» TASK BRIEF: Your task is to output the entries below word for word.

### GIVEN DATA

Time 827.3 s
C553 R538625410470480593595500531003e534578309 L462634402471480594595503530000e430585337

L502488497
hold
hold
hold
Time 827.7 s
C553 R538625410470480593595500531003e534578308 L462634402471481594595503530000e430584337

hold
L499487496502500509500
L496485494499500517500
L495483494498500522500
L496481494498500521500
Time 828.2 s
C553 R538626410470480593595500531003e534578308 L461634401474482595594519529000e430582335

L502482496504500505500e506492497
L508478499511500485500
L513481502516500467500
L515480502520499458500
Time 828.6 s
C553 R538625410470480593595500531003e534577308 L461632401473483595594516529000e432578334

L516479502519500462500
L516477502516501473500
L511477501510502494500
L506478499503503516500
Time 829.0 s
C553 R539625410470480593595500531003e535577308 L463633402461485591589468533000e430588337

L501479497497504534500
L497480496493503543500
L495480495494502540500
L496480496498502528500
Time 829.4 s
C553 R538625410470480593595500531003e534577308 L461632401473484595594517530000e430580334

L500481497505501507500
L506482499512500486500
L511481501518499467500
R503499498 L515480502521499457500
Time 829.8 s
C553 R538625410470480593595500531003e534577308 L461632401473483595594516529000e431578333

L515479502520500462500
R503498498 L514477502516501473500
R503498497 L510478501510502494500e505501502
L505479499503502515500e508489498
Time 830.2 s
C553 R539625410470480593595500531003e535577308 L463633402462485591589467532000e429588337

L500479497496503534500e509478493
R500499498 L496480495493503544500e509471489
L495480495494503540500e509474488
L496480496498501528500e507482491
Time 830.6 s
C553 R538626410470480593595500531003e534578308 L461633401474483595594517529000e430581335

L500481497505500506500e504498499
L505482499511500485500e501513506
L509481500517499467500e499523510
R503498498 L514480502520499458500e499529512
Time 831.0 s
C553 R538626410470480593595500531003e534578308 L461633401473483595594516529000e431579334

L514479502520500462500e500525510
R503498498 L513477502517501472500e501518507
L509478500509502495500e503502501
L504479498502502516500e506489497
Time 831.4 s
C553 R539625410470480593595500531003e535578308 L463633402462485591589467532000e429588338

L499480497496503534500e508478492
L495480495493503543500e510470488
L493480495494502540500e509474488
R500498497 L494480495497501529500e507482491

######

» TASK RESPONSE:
Time 827.3 s
C553 R538625410470480593595500531003e534578309 L462634402471480594595503530000e430585337

L502488497
hold
hold
hold
Time 827.7 s
C553 R538625410470480593595500531003e534578308 L462634402471481594595503530000e430584337

hold
L499487496502500509500
L496485494499500517500
L495483494498500522500
L496481494498500521500
Time 828.2 s
C553 R538626410470480593595500531003e534578308 L461634401474482595594519529000e430582335

L502482496504500505500e506492497
L508478499511500485500
L513481502516500467500
L515480502520499458500
Time 828.6 s
C553 R538625410470480593595500531003e534577308 L461632401473483595594516529000e432578334

L516479502519500462500
L516477502516501473500
L511477501510502494500
L506478499503503516500
Time 829.0 s
C553 R539625410470480593595500531003e535577308 L463633402461485591589468533000e430588337

L501479497497504534500
L497480496493503543500
L495480495494502540500
L496480496498502528500
Time 829.4 s
C553 R538625410470480593595500531003e534577308 L461632401473484595594517530000e430580334

L500481497505501507500
L506482499512500486500
L511481501518499467500
R503499498 L515480502521499457500
Time 829.8 s
C553 R538625410470480593595500531003e534577308 L461632401473483595594516529000e431578333

L515479502520500462500
R503498498 L514477502516501473500
R503498497 L510478501510502494500e505501502
L505479499503502515500e508489498
Time 830.2 s
C553 R539625410470480593595500531003e535577308 L463633402462485591589467532000e429588337

L500479497496503534500e509478493
R500499498 L496480495493503544500e509471489
L495480495494503540500e509474488
L496480496498501528500e507482491
Time 830.6 s
C553 R538626410470480593595500531003e534578308 L461633401474483595594517529000e430581335

L500481497505500506500e504498499
L505482499511500485500e501513506
L509481500517499467500e499523510
R503498498 L514480502520499458500e499529512
Time 831.0 s
C553 R538626410470480593595500531003e534578308 L461633401473483595594516529000e431579334

L514479502520500462500e500525510
R503498498 L513477502517501472500e501518507
L509478500509502495500e503502501
L504479498502502516500e506489497
Time 831.4 s
C553 R539625410470480593595500531003e535578308 L463633402462485591589467532000e429588338

L499480497496503534500e508478492
L495480495493503543500e510470488
L493480495494502540500e509474488
R500498497 L494480495497501529500e507482491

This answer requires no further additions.